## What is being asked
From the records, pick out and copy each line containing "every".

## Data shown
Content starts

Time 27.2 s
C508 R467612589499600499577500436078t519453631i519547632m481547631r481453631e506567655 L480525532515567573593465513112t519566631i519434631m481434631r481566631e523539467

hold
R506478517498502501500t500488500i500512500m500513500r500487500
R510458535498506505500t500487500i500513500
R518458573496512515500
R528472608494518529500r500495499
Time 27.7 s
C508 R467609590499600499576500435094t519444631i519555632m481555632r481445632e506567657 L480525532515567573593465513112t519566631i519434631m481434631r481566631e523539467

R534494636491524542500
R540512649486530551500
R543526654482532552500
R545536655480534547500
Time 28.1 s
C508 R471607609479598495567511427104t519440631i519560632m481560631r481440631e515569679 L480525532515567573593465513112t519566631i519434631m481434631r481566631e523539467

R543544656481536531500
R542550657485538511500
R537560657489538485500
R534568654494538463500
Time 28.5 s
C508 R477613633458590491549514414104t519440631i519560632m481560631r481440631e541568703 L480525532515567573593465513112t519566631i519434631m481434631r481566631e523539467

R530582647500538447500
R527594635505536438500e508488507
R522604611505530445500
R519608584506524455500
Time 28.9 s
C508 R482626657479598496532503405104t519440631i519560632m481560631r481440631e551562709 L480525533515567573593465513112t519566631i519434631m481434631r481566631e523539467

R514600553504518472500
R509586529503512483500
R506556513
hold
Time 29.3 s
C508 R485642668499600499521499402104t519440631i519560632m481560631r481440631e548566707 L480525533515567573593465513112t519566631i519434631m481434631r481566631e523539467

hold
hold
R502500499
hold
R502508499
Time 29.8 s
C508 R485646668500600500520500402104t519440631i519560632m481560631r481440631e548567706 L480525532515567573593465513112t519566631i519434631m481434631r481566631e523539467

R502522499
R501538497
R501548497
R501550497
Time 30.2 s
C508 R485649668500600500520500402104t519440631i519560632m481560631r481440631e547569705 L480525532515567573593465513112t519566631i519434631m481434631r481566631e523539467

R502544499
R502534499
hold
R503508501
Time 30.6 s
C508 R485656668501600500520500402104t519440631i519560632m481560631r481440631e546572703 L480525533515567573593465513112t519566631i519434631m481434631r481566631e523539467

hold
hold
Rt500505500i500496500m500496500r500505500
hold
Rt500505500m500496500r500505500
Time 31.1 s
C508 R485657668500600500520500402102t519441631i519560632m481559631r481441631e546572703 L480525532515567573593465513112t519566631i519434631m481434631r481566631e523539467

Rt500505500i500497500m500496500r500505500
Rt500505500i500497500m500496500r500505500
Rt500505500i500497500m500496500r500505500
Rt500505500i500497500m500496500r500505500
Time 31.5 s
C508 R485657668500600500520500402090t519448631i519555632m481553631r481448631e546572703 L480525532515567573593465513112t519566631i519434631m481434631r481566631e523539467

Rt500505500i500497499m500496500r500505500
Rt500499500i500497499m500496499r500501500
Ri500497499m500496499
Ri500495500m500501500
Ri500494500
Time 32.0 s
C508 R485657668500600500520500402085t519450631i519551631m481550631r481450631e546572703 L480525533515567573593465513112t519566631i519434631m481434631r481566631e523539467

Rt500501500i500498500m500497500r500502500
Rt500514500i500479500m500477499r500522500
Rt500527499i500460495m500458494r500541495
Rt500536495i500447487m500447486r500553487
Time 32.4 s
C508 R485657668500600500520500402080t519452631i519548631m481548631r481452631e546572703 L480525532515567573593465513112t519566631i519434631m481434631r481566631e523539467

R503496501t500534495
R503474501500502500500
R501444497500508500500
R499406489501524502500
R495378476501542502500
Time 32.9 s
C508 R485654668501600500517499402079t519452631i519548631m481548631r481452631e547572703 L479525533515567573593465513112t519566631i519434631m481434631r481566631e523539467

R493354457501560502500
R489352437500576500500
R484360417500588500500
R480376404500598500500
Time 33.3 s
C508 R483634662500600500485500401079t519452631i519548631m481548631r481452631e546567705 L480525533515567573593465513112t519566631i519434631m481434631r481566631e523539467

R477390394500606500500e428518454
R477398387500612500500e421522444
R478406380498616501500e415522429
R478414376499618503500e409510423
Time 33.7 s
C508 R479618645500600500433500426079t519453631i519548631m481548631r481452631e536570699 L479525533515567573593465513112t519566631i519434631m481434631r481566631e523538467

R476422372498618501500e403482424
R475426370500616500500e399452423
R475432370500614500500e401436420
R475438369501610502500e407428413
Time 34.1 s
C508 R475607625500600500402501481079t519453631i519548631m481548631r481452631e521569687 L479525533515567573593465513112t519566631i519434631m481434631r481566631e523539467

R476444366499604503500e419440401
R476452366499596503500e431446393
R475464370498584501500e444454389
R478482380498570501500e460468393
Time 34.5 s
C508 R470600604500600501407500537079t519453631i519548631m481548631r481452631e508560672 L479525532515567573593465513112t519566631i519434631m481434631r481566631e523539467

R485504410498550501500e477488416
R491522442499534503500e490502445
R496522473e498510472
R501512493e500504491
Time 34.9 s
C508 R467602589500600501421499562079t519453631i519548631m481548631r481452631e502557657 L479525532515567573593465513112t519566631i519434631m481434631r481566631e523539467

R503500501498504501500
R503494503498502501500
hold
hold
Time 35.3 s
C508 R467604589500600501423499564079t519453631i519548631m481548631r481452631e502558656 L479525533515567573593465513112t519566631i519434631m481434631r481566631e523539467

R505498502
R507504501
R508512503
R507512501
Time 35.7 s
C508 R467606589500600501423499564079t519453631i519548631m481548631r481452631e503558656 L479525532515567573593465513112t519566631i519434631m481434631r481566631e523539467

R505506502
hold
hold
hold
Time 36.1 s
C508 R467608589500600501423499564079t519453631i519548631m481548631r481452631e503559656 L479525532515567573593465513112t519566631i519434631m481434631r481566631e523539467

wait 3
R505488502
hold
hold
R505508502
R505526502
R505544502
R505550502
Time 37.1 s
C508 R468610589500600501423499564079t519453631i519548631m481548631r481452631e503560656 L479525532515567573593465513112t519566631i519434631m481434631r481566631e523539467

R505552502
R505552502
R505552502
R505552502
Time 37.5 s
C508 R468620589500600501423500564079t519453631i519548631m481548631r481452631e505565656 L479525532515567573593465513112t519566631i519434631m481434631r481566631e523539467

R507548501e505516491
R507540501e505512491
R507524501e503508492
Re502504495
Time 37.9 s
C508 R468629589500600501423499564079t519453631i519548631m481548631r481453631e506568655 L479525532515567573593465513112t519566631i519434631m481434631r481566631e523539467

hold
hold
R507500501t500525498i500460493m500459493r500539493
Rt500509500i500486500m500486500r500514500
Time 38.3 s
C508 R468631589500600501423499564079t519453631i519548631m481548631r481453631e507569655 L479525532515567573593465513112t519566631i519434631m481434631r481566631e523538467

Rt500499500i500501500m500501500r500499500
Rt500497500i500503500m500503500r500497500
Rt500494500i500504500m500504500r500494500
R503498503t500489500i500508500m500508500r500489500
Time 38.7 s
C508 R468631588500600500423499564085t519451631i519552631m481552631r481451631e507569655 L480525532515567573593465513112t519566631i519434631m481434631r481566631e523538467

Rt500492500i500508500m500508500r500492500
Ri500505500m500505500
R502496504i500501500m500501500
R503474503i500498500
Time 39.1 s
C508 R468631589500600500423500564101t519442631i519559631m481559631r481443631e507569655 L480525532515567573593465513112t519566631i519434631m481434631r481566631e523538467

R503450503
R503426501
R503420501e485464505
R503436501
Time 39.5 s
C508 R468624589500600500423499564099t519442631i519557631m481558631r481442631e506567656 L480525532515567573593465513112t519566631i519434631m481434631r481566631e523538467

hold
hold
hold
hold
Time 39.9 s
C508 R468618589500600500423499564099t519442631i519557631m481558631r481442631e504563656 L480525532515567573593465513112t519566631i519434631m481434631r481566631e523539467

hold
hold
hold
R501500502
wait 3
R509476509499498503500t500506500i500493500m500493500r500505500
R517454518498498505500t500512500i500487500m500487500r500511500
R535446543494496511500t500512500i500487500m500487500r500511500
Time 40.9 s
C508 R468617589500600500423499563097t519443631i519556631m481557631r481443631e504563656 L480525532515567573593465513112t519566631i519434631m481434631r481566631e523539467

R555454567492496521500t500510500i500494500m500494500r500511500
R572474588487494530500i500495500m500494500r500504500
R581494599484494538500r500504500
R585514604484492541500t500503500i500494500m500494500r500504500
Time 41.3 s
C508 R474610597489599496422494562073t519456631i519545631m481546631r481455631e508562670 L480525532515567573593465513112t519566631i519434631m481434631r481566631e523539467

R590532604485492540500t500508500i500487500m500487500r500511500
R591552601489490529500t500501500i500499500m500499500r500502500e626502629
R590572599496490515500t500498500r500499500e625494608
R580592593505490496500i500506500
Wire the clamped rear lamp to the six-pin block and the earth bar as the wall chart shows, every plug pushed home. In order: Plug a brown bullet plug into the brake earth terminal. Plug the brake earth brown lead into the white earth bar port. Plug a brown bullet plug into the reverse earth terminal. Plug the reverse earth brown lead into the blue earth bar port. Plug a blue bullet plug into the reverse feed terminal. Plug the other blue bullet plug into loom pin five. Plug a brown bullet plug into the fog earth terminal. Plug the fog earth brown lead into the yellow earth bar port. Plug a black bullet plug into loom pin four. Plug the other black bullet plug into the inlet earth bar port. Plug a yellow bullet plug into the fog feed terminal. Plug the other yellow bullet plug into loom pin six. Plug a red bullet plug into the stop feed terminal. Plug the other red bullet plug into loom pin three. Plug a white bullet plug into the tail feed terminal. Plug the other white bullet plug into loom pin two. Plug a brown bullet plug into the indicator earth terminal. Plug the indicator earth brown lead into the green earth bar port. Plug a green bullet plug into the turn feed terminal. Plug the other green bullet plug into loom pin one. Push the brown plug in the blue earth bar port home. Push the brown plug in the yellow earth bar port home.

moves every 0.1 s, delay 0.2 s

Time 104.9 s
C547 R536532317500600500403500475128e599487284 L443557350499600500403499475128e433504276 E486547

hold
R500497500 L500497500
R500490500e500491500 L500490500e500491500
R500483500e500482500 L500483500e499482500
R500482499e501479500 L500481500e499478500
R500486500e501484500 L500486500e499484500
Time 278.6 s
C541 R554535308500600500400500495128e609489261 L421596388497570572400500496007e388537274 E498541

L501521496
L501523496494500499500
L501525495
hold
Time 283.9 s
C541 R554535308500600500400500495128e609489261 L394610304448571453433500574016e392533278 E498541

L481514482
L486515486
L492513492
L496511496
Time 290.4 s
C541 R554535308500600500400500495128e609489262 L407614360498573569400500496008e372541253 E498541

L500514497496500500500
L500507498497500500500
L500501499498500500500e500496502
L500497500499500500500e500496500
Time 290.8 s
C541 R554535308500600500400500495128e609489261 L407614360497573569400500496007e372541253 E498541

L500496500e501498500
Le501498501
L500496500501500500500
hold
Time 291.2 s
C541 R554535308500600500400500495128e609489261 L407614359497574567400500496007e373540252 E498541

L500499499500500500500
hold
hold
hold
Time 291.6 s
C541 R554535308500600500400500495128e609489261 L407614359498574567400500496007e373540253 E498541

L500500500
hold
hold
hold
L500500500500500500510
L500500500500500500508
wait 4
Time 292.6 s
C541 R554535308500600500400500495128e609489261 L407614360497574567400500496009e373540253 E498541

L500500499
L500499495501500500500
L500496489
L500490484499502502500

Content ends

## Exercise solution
Wire the clamped rear lamp to the six-pin block and the earth bar as the wall chart shows, every plug pushed home. In order: Plug a brown bullet plug into the brake earth terminal. Plug the brake earth brown lead into the white earth bar port. Plug a brown bullet plug into the reverse earth terminal. Plug the reverse earth brown lead into the blue earth bar port. Plug a blue bullet plug into the reverse feed terminal. Plug the other blue bullet plug into loom pin five. Plug a brown bullet plug into the fog earth terminal. Plug the fog earth brown lead into the yellow earth bar port. Plug a black bullet plug into loom pin four. Plug the other black bullet plug into the inlet earth bar port. Plug a yellow bullet plug into the fog feed terminal. Plug the other yellow bullet plug into loom pin six. Plug a red bullet plug into the stop feed terminal. Plug the other red bullet plug into loom pin three. Plug a white bullet plug into the tail feed terminal. Plug the other white bullet plug into loom pin two. Plug a brown bullet plug into the indicator earth terminal. Plug the indicator earth brown lead into the green earth bar port. Plug a green bullet plug into the turn feed terminal. Plug the other green bullet plug into loom pin one. Push the brown plug in the blue earth bar port home. Push the brown plug in the yellow earth bar port home.
moves every 0.1 s, delay 0.2 s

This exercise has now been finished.